Preoccupation with a process, such as writing, instead of with stories

This applies to storytelling as much as to technology. Any time a student says “You didn’t tell us we had to do that” in a conversation about a poor grade on a story, you’re hearing evidence of this challenge. The more students insist on explicit instructions, the further they are from independence.

You could do something by rote requirement of a class, but there’s no critical thinking there.

Students can thrive from learning how to evaluate which skills are best for any given story. (I’ve yet to have a sophomore intuitively understand how they might leverage the huge strength of their Facebook account for their journalism, for example.) They need to be encouraged to experiment with new tools. They must learn to overcome the fear of ruining sites or databases or equipment. (You aren’t inclined to tinker if tech intimidates you.) They have to learn how to discern which medium, methods and tools are the best for their particular story. When they do, you get independent thought and critical thinking.

None of these things involve just showing them what is useful here or there. Far better to help students realize those things themselves because a successful career requires a healthy curiosity to stay in the curve. The newsrooms from which they retire in 40 years won’t be anything like the first ones they’ll enter today, after all.

McAdams also mentions Ira Glass, who has some points worth digesting:

I try to encourage enthusiasm among students because it can carry over into their studies and work. Real education comes from understanding the joy of learning.

That’s pretty fundamental.

In other news I’m fighting muscle spasms around my shoulder again. I’ll be fully recovered in another month. And the pain will go away by Christmas, he said. I should have thought to ask the surgeon how long the spasms will last.

If you spend enough time on a heating pad you don’t have much to write about here. Go figure.

So this, a helpful cross section of the people representing us at the presidential conventions.

Clearly video and poking fun at them is the proper way to tell this story. Have a lovely evening.


17
Sep 12

Know what today is?

SamfordSun

We’re getting that autumn light. Bested only by the great relief of spring light — Winter is leaving! — that soft, golden orange of a fall evening is like receiving an invitation for an event you’ve never quite been able to attend. You’ve always wanted to go, but it has always been out of reach, or you’ve always been unavailable.

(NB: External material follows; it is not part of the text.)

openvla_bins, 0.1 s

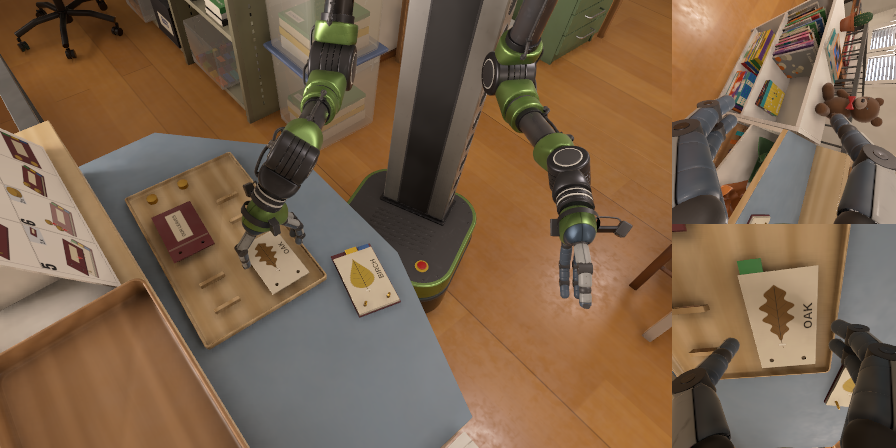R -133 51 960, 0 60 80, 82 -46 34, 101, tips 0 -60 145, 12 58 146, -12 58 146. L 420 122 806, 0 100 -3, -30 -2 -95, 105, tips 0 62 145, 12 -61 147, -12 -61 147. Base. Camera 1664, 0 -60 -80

He said, ruining a perfectly fledgling analogy.

You can’t go to the sun because you’d burn up. So, really, you’ve now received this invitation but realized That’s lovely, though, I remember what happened to Daedalus’ son. I’ll keep my wings undamaged, thanks.

Another Monday, another day of nothing exciting to report. All of my Mondays feel the same: email, reading, making class notes and looking forward to Tuesday. And the sun, always the sun.

A few things elsewhere, then: Florida journalism professor Mindy McAdams: Don’t just teach skills, train young journalists to be lifelong learners:

The ability to learn on your own and teach yourself new skills depends on your willingness to play, experiment, make mistakes, and stick with things that take much longer than you had expected.

This will actually come up in my class tomorrow, the joy of learning.

The 150th anniversary of the bloodiest day in U.S. history, Antietam. And there’s also a series of then-and-now photographs, using the same photographic techniques.

Finally, today is Constitution Day. Celebrate with a First Amendment quiz. If you make it all the way through and ace every answer you can call yourself a real party animal. And you will have also passed the bar in Maryland.